使用Scalaxb生成代码时出错
使用Scalaxb生成代码时出错
提问于 2015-11-11 14:14:47
为了其中一个实现,我不得不篡改WSDL文档,我遇到了Scalaxb!我现在正试图从我所拥有的WSDL文件中生成一些scala类,正如我所预期的那样,我遇到了一些问题:
下面是WSDL文件的一个片段:
<?xml version="1.0" encoding="UTF-8" ?>
<wsdl:definitions
xmlns:soap="http://schemas.xmlsoap.org/wsdl/soap/"
xmlns:tns="http://www.myservice.com/MyServices/2012/06/18/"
xmlns:wsdl="http://schemas.xmlsoap.org/wsdl/"
xmlns:mime="http://schemas.xmlsoap.org/wsdl/mime/"

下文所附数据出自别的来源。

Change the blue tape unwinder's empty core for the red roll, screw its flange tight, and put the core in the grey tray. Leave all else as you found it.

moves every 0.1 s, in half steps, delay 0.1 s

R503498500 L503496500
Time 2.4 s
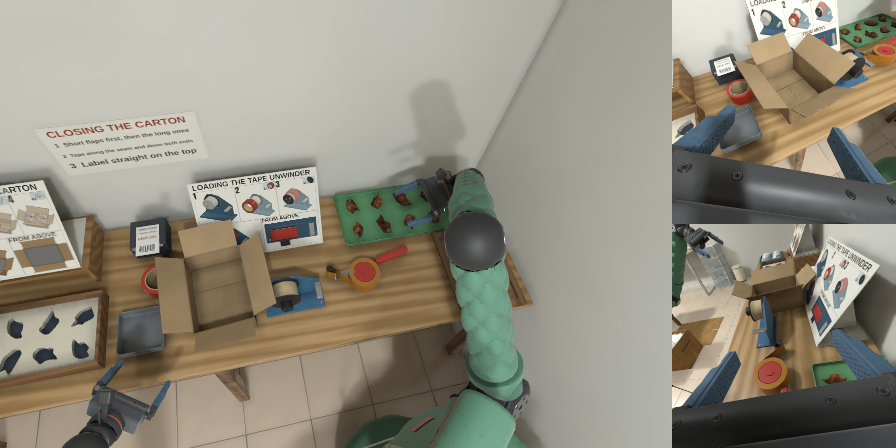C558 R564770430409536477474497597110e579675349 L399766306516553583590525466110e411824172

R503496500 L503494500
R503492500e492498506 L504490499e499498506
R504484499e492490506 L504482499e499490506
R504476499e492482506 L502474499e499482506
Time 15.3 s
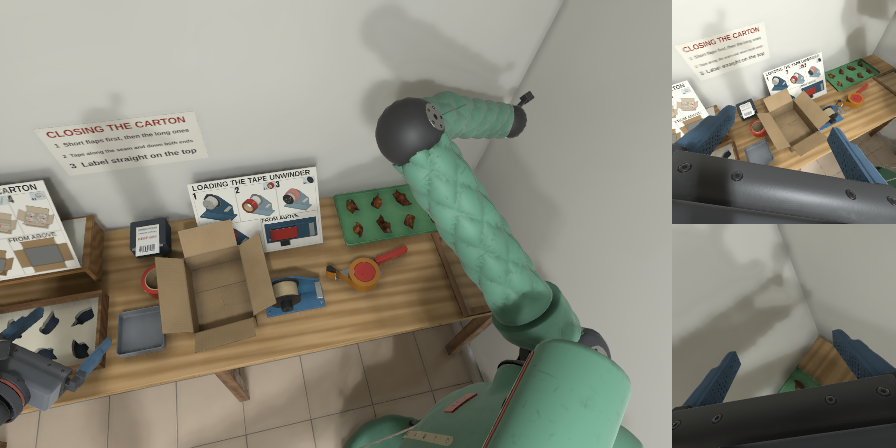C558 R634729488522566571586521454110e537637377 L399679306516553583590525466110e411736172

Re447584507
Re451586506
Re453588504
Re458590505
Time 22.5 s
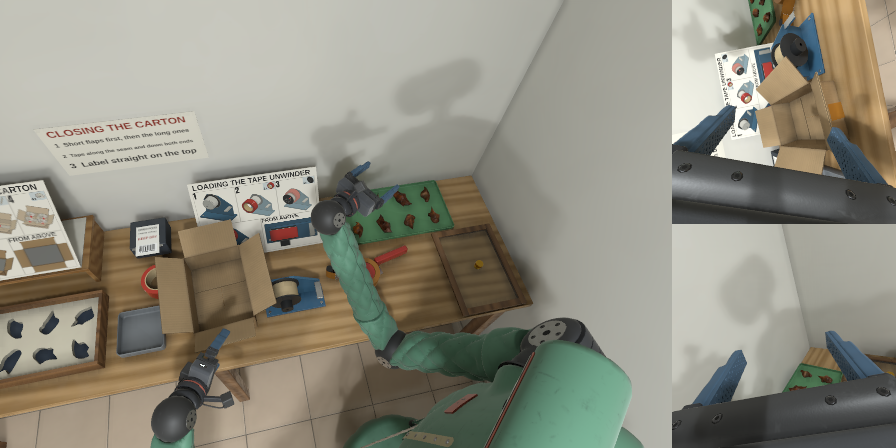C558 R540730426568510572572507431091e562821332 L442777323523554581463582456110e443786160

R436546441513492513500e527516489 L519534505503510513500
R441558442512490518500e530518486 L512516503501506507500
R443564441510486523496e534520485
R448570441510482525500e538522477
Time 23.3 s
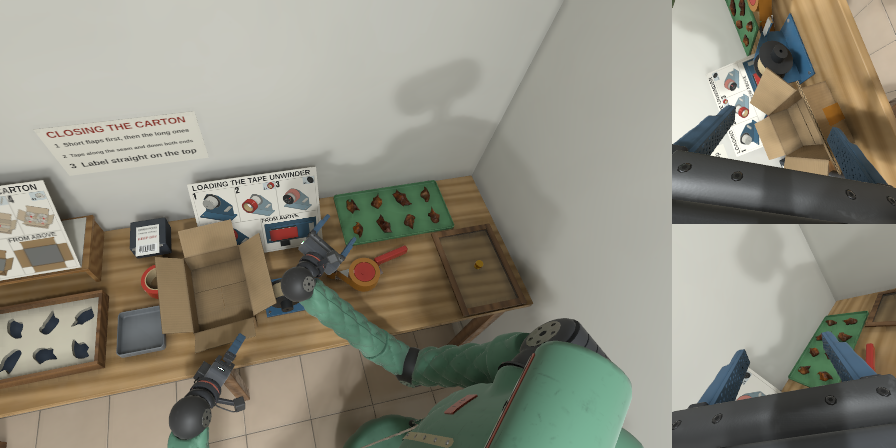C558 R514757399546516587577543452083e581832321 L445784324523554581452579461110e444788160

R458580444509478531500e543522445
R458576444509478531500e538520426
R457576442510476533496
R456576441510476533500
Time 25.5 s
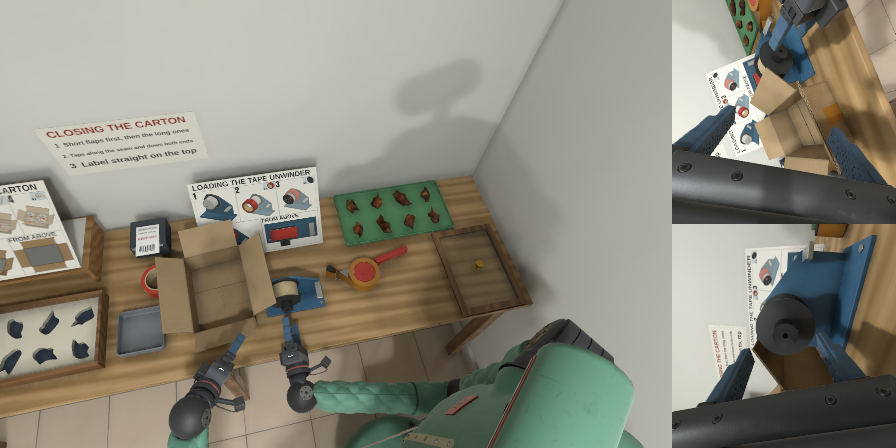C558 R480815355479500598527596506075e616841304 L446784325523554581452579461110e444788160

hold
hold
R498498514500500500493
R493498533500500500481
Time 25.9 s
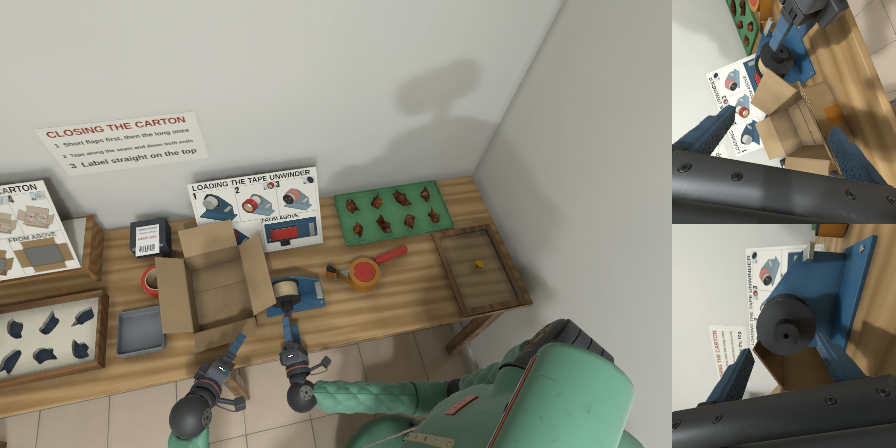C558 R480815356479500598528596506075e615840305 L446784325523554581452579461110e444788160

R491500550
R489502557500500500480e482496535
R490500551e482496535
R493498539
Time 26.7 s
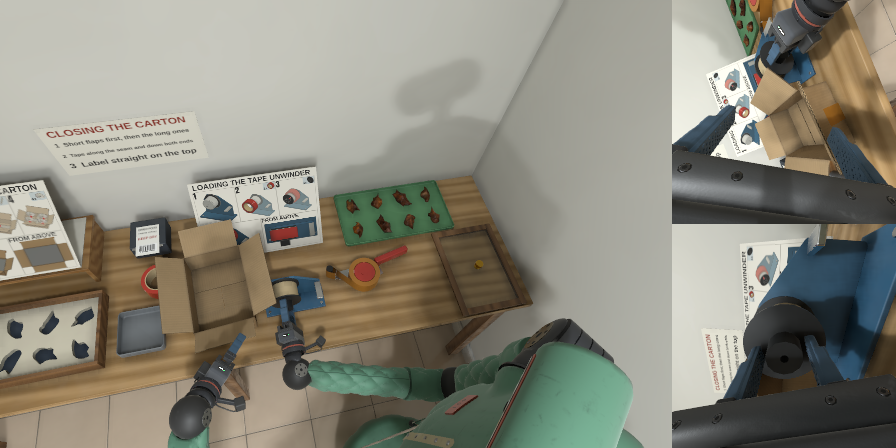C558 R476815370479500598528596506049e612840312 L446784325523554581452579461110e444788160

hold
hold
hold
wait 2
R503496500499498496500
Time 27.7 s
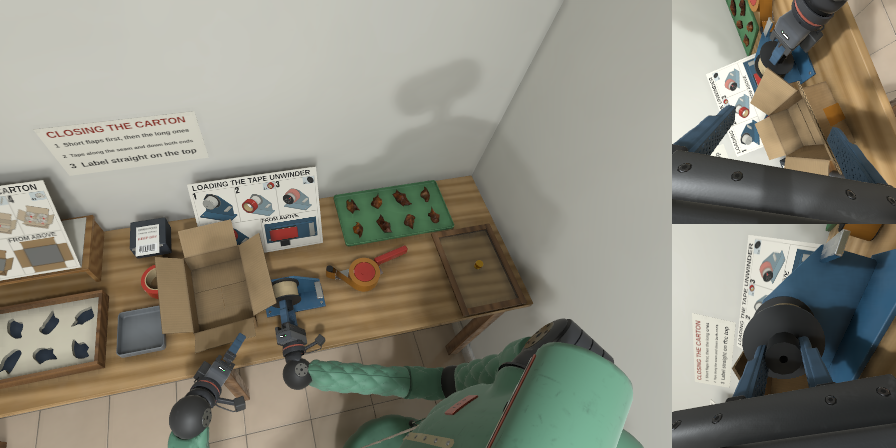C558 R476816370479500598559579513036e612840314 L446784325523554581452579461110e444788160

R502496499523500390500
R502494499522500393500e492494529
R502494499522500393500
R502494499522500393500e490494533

xmlns:s="http://www.w3.org/2001/XMLSchema"
name="MyServices"
targetNamespace="http://www.myservice.com/MyServices/2012/06/18/">
<wsdl:types>
<s:schema elementFormDefault="qualified" targetNamespace="http://www.myservice.com/MyServices/2012/06/18/">
<s:complexType name="UserCredentials">
<s:sequence>
<s:element name="UserName" type="s:string" />
<s:element name="Password" type="s:string" />
</s:sequence>
</s:complexType>
<s:element name="UserCredentials" type="tns:UserCredentials" />
<s:complexType name="AnotherComplexType" >
<s:sequence>
<s:element name="Index" type="s:int" />
<s:element name="Name" type="s:string" />
<s:element name="Status" type="s:boolean" />
</s:sequence>
</s:complexType>
....假设WSDL文件的其余部分完全没有问题,当我试图编译项目时,我遇到了以下错误:
[error] /Users/joe/Desktop/scalaxb-soap-example/target/scala-2.11/src_managed/main/sbt-scalaxb/myservice/xmlprotocol.scala:1542: not found: value userCredentials
[error] scalaxb.toXML(userCredentials, Some("http://www.myservice.com/MyServices/2012/06/18/"), "UserCredentials", defaultScope), defaultScope, baseAddress, "POST", Some(new java.net.URI("http://1.1.1.1/cgi-bin/cgi.cgi?WebService=SetGPTimerChannel"))).transform({ case (header, body) =>
[error] ^
[error] /Users/joe/Desktop/scalaxb-soap-example/target/scala-2.11/src_managed/main/sbt-scalaxb/myservice/xmlprotocol.scala:1544: value toSeq is not a member of Any
[error] scala.xml.Elem(null, "Body", scala.xml.Null, defaultScope, true, body.toSeq: _*)
[error] ^
[error] /Users/joe/Desktop/scalaxb-soap-example/target/scala-2.11/src_managed/main/sbt-scalaxb/myservice/xmlprotocol.scala:1551: not found: value userCredentials
[error] scalaxb.toXML(userCredentials, Some("http://www.myservice.com/MyServices/2012/06/18/"), "UserCredentials", defaultScope), defaultScope, baseAddress, "POST", Some(new java.net.URI("http://1.1.1.1/cgi-bin/cgi.cgi?WebService=SomeServiceCall"))).transform({ case (header, body) =>
[error] ^
[error] /Users/joe/Desktop/scalaxb-soap-example/target/scala-2.11/src_managed/main/sbt-scalaxb/myservice/xmlprotocol.scala:1553: value toSeq is not a member of Any
[error] scala.xml.Elem(null, "Body", scala.xml.Null, defaultScope, true, body.toSeq: _*)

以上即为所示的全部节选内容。